On the morning before the matinee to which Mrs. Stratford had referred, or to be more exact, at twelve o'clock on the very day of the great Paderewski recital, Martine ran out to the letter-box to post two or three notes. Angelina could have taken them for her, or she might better have followed the custom of the house, which was to give them to the hall-boy. But Martine had not been out that morning, as illness among her drawing pupils had occasioned a postponement of the usual Sat.u.r.day lesson. She had therefore seized on the letters as an excuse for getting a breath of the fresh spring air that came in through the half-open windows, tantalizing her and urging her to leave the house.

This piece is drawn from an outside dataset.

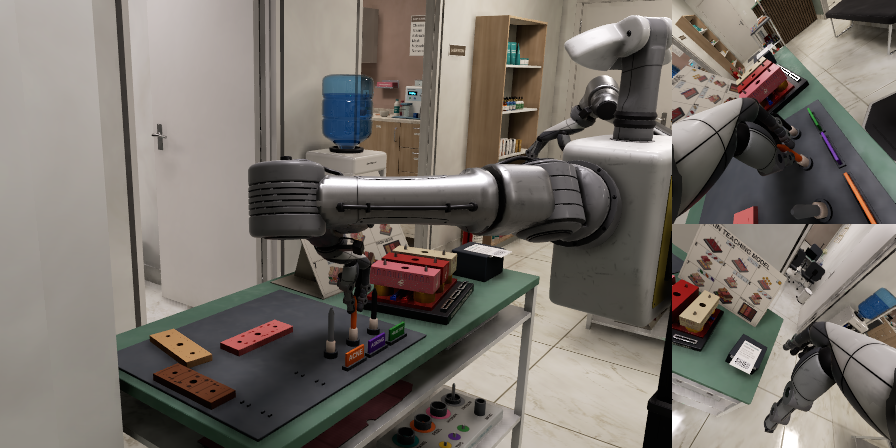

"I half wish I were not going to the recital," she said to herself, "on a mild sunny day like this I begrudge the hours I must spend in a crowded hall, and though I won't have to pretend to be in a seventh heaven over the music, yet it will weary me to have to show a proper degree of appreciation in the presence of my guests." So ran the course of Martine's thoughts as she approached the letter-box. After a turn or two in the mall under the trees, she walked back slowly toward the house.

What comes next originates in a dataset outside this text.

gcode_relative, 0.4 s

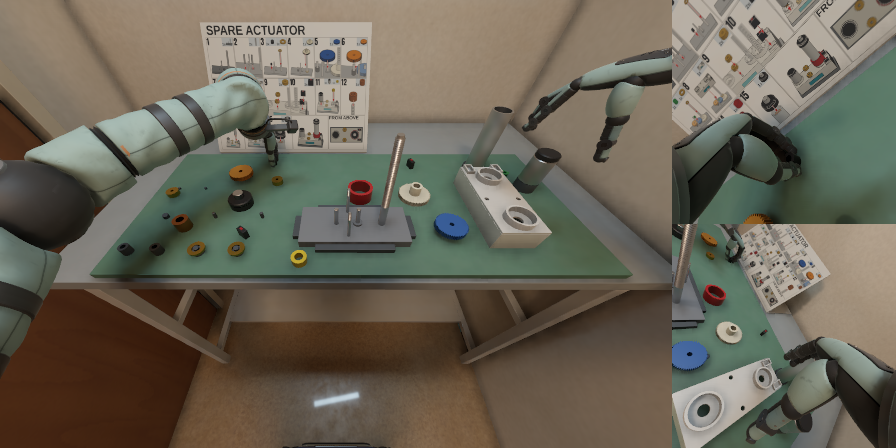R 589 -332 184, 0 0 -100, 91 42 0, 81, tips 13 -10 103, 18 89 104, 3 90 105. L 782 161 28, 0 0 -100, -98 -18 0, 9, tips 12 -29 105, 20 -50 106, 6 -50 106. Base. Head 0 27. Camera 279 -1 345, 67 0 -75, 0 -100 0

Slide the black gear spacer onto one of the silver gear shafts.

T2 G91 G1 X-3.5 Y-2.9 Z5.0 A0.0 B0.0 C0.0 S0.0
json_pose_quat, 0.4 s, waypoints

"After all," she mused, "mamma was probably right. I have been extravagant. The tickets have really cost a pretty sum, counting premiums and all. For what is the good in inviting guests, unless one has the very best seats?"

This thought of the seats inclined Martine to look again at her tickets, and as soon as she reached her room she went to her desk to look at them.

"Mamma," she called, "you haven't by any chance seen a narrow envelope with my Paderewski tickets?"

"No, my dear," replied her mother, "surely you haven't lost them?"

"Oh, no, I remember now, I put them in a larger envelope; they were lying here with my letters."

A moment later Martine stood before her mother with dismay written on her face. "What do you suppose I have done? it's too foolish and too annoying for anything. I can't find the envelope with the tickets and I really believe that I dropped it into the letter-box."

"Oh, Martine, I thought you'd outgrown those careless habits!"

"I thought so too, but there's no use in crying about spilled milk; I will try to do what I can to get the tickets from the postman."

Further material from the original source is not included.